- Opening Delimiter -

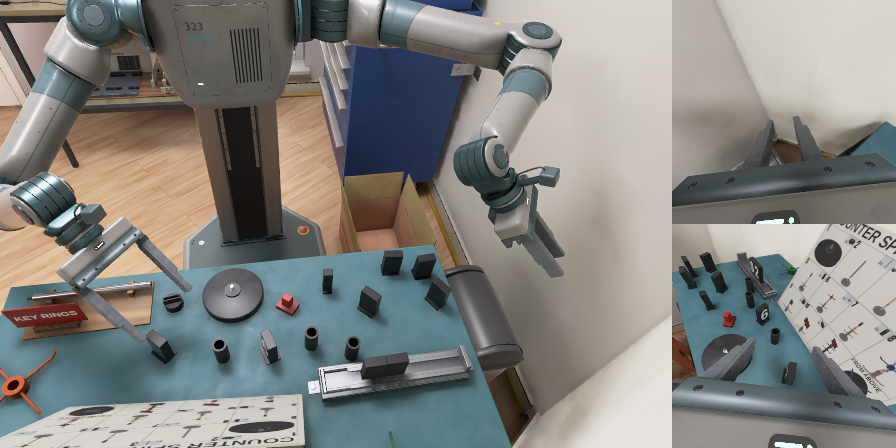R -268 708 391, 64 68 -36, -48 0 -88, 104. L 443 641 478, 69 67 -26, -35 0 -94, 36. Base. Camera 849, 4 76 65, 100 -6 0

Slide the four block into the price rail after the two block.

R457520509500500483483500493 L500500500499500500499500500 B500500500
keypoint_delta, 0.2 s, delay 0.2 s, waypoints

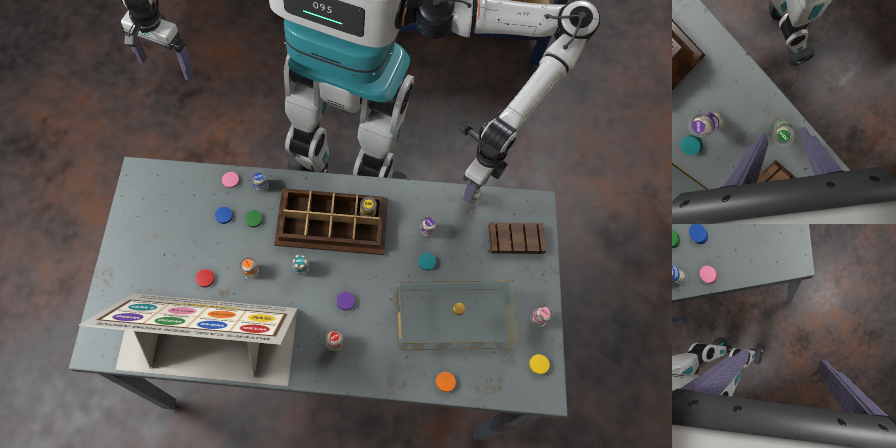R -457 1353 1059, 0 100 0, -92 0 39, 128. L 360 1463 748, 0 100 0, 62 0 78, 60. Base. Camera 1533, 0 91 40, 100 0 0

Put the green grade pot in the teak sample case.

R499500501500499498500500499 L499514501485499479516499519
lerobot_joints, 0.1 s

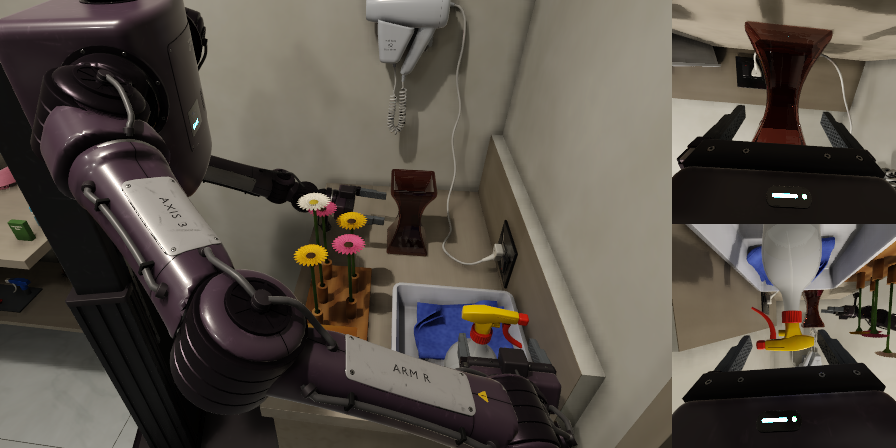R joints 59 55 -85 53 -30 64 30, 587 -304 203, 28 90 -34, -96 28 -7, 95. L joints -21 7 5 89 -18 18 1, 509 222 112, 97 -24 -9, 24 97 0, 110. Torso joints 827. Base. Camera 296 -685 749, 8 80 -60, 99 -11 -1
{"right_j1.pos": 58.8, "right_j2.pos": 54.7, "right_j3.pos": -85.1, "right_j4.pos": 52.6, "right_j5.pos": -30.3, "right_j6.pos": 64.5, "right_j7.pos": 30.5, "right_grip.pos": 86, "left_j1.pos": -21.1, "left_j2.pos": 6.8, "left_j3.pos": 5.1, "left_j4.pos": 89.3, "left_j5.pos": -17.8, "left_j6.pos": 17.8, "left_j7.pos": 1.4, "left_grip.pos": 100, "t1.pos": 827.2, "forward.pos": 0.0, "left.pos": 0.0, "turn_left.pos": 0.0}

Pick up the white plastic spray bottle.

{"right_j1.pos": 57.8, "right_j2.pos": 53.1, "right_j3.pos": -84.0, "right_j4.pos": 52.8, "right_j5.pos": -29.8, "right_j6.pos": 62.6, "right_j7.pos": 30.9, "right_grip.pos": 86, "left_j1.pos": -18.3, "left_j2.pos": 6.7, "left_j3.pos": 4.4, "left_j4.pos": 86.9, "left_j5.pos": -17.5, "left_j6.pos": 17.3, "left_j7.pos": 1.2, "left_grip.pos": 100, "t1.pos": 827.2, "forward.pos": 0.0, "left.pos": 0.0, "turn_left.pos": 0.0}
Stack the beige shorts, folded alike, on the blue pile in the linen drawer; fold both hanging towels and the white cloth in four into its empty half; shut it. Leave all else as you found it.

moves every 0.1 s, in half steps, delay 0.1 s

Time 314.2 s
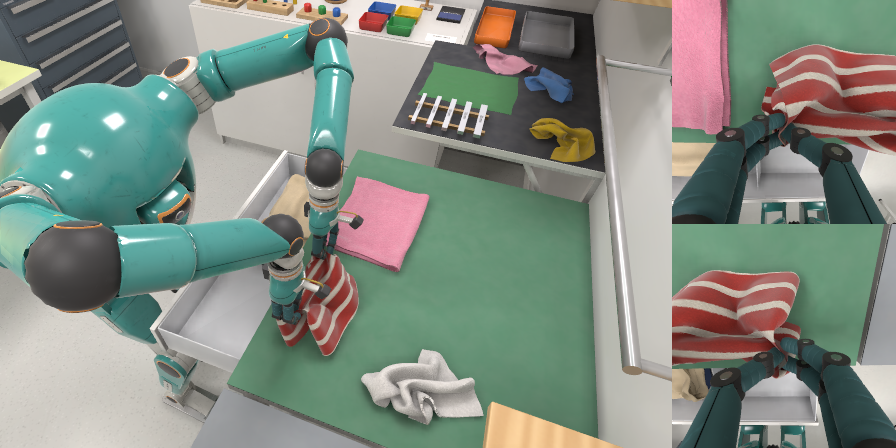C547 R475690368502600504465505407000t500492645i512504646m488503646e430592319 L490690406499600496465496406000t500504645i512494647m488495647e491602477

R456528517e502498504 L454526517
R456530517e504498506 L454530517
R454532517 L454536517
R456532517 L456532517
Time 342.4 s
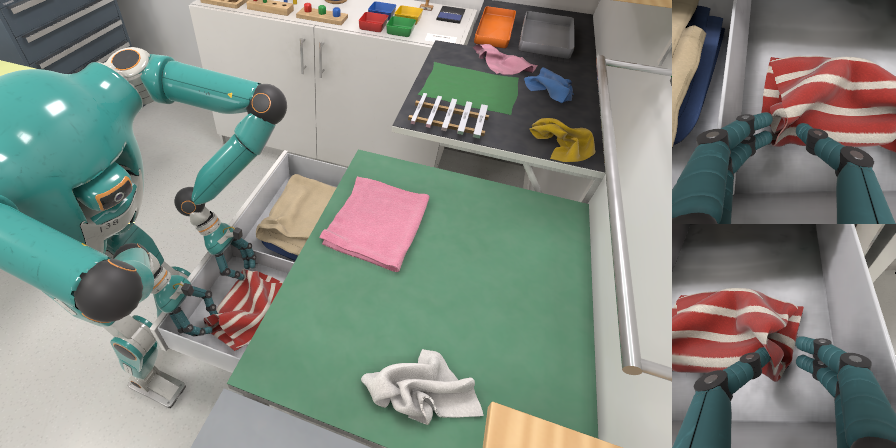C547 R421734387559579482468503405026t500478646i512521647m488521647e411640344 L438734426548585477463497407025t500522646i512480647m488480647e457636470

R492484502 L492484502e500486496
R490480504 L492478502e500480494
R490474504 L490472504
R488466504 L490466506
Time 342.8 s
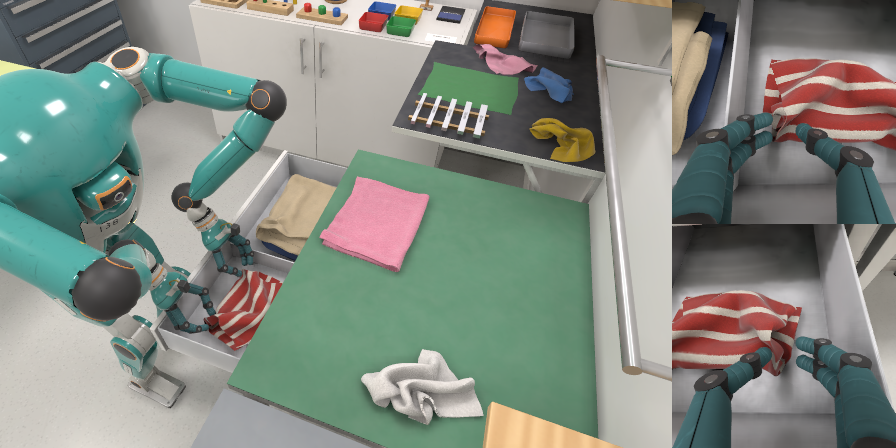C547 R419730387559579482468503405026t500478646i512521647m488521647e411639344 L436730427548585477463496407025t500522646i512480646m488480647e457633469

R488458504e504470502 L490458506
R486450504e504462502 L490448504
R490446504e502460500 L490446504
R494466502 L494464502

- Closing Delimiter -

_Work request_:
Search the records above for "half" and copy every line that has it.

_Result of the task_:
Stack the beige shorts, folded alike, on the blue pile in the linen drawer; fold both hanging towels and the white cloth in four into its empty half; shut it. Leave all else as you found it.
moves every 0.1 s, in half steps, delay 0.1 s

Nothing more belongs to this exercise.